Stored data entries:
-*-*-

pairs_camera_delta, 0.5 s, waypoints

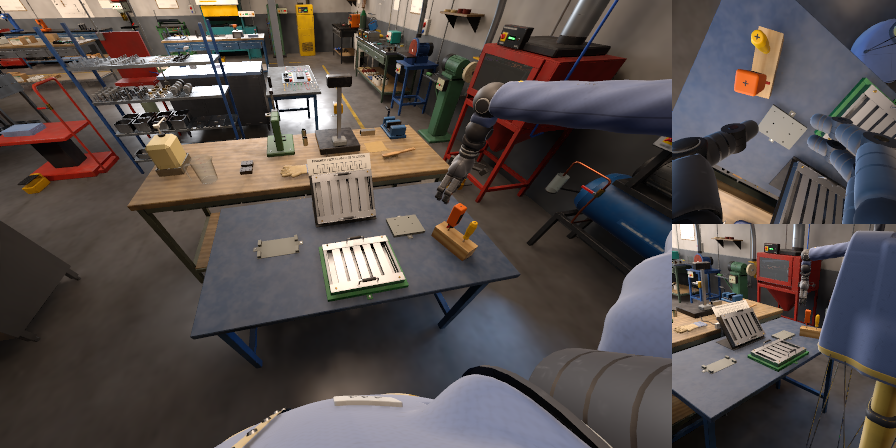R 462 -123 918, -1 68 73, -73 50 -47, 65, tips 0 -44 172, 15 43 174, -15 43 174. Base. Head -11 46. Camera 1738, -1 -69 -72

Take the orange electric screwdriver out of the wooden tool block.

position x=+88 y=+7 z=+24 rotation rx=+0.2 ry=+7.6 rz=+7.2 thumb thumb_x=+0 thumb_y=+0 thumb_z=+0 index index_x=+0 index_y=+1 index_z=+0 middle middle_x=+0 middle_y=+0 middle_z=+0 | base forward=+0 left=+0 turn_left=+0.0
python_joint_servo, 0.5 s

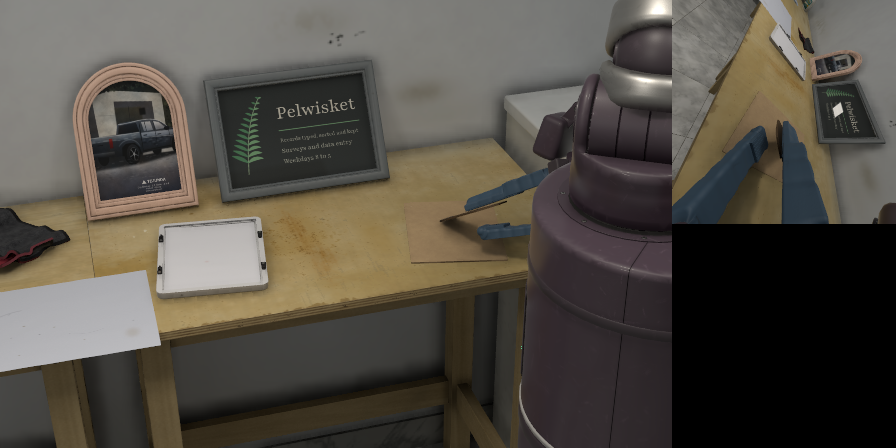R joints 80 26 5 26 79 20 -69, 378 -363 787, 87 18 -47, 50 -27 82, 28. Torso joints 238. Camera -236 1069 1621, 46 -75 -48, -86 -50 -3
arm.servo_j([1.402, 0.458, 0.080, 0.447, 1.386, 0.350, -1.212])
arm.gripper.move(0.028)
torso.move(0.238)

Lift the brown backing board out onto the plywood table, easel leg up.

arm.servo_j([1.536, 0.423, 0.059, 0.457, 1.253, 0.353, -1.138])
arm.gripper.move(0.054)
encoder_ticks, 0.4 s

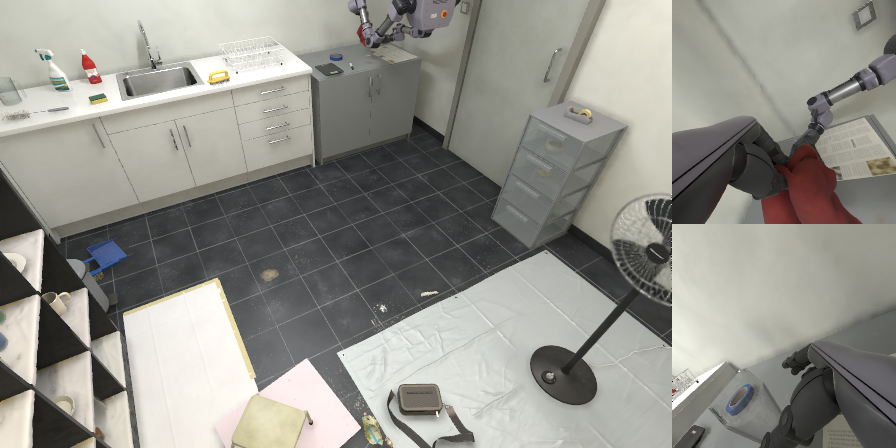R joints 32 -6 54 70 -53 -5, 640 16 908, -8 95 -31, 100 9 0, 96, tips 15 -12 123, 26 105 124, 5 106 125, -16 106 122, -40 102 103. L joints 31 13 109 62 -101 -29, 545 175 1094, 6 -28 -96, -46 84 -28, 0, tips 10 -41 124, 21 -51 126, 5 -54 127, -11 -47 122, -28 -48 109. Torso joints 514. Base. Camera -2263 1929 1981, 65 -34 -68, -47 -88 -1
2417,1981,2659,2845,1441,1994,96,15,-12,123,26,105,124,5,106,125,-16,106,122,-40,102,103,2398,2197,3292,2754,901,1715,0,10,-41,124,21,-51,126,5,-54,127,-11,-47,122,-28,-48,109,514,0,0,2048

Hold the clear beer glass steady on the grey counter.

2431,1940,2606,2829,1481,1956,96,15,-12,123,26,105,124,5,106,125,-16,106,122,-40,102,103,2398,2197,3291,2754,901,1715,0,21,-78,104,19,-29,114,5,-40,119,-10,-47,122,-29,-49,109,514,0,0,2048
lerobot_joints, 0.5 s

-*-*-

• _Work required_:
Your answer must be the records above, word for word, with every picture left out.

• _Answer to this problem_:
pairs_camera_delta, 0.5 s, waypoints

R 462 -123 918, -1 68 73, -73 50 -47, 65, tips 0 -44 172, 15 43 174, -15 43 174. Base. Head -11 46. Camera 1738, -1 -69 -72

Take the orange electric screwdriver out of the wooden tool block.

position x=+88 y=+7 z=+24 rotation rx=+0.2 ry=+7.6 rz=+7.2 thumb thumb_x=+0 thumb_y=+0 thumb_z=+0 index index_x=+0 index_y=+1 index_z=+0 middle middle_x=+0 middle_y=+0 middle_z=+0 | base forward=+0 left=+0 turn_left=+0.0
python_joint_servo, 0.5 s

R joints 80 26 5 26 79 20 -69, 378 -363 787, 87 18 -47, 50 -27 82, 28. Torso joints 238. Camera -236 1069 1621, 46 -75 -48, -86 -50 -3
arm.servo_j([1.402, 0.458, 0.080, 0.447, 1.386, 0.350, -1.212])
arm.gripper.move(0.028)
torso.move(0.238)

Lift the brown backing board out onto the plywood table, easel leg up.

arm.servo_j([1.536, 0.423, 0.059, 0.457, 1.253, 0.353, -1.138])
arm.gripper.move(0.054)
encoder_ticks, 0.4 s

R joints 32 -6 54 70 -53 -5, 640 16 908, -8 95 -31, 100 9 0, 96, tips 15 -12 123, 26 105 124, 5 106 125, -16 106 122, -40 102 103. L joints 31 13 109 62 -101 -29, 545 175 1094, 6 -28 -96, -46 84 -28, 0, tips 10 -41 124, 21 -51 126, 5 -54 127, -11 -47 122, -28 -48 109. Torso joints 514. Base. Camera -2263 1929 1981, 65 -34 -68, -47 -88 -1
2417,1981,2659,2845,1441,1994,96,15,-12,123,26,105,124,5,106,125,-16,106,122,-40,102,103,2398,2197,3292,2754,901,1715,0,10,-41,124,21,-51,126,5,-54,127,-11,-47,122,-28,-48,109,514,0,0,2048

Hold the clear beer glass steady on the grey counter.

2431,1940,2606,2829,1481,1956,96,15,-12,123,26,105,124,5,106,125,-16,106,122,-40,102,103,2398,2197,3291,2754,901,1715,0,21,-78,104,19,-29,114,5,-40,119,-10,-47,122,-29,-49,109,514,0,0,2048
lerobot_joints, 0.5 s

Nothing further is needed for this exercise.